En términos comparativos, el país se sitúa por debajo de la media regional y en una franja cercana a economías tradicionalmente consideradas más igualitarias, como Uruguay (0.398) y Argentina (0.386), muy lejos de los niveles observados en Colombia (0.559), Brasil (0.504) o Panamá (0.506). El Banco Mundial confirma esta ubicación relativa, al estimar el coeficiente de Gini dominicano más reciente en torno a 0.39.

A primera vista, el dato parece alentador; sin embargo, una lectura estrictamente estadística corre el riesgo de ocultar una paradoja cada vez más visible en la vida cotidiana: la desigualdad medida se contiene, pero el malestar social asociado al costo de vida, la informalidad y el acceso desigual a oportunidades persiste, e incluso se intensifica.

La trayectoria reciente del Gini ayuda a comprender esta tensión.
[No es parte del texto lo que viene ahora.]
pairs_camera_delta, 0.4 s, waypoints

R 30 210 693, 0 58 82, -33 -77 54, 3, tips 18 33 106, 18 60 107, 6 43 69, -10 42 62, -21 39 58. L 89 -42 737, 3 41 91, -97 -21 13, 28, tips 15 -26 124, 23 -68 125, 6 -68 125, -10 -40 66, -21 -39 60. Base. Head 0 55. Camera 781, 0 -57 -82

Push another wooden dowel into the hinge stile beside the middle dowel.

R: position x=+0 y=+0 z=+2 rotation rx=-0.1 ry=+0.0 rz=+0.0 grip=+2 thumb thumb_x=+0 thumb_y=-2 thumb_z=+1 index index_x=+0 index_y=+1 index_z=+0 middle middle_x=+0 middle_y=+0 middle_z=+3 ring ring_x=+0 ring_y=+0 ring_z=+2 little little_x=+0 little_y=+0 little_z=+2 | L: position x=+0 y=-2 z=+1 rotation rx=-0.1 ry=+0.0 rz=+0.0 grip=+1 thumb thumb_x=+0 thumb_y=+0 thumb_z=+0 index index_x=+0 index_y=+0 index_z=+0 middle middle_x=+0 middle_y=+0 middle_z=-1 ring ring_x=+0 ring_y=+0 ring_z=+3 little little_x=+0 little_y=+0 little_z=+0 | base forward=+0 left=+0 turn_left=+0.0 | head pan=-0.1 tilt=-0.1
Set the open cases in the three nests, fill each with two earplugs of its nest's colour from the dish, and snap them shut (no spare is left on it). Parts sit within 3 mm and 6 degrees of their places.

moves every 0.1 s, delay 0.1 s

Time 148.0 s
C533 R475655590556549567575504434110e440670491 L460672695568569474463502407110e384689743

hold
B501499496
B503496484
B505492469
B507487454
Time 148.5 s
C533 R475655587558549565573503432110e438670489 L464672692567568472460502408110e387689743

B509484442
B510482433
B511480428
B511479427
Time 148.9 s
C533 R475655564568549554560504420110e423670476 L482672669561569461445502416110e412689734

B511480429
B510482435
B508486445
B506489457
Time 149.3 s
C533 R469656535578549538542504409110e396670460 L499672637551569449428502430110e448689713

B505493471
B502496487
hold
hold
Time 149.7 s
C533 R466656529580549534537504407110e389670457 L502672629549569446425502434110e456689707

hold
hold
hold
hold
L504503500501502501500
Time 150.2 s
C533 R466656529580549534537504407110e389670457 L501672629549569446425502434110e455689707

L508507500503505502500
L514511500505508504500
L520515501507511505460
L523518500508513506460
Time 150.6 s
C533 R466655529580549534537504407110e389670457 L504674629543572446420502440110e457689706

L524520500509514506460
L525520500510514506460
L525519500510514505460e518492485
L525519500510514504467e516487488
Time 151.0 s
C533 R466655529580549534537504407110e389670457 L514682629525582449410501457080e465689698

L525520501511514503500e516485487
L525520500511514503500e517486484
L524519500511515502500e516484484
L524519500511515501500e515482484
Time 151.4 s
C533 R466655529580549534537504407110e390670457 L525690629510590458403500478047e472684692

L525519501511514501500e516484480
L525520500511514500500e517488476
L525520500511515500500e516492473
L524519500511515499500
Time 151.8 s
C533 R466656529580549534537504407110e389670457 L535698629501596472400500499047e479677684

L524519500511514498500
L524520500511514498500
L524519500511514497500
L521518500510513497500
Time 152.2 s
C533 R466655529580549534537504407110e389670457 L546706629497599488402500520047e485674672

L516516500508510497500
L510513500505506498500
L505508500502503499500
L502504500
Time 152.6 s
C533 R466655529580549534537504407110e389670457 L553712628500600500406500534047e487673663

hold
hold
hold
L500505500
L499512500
La reducción observada en 2023 coincide con un período de dinamismo del mercado laboral. De acuerdo con la Encuesta Nacional Continua de Fuerza de Trabajo del Banco Central de la República Dominicana, el número de personas ocupadas superó los 5.1 millones, con una tasa de desempleo abierto históricamente baja. Este patrón no es exclusivo del país; la CEPAL ha documentado que, tras la pandemia, la mejora de la distribución del ingreso en varios países de América Latina respondió principalmente al comportamiento del empleo y del ingreso laboral real, más que a transformaciones estructurales de fondo.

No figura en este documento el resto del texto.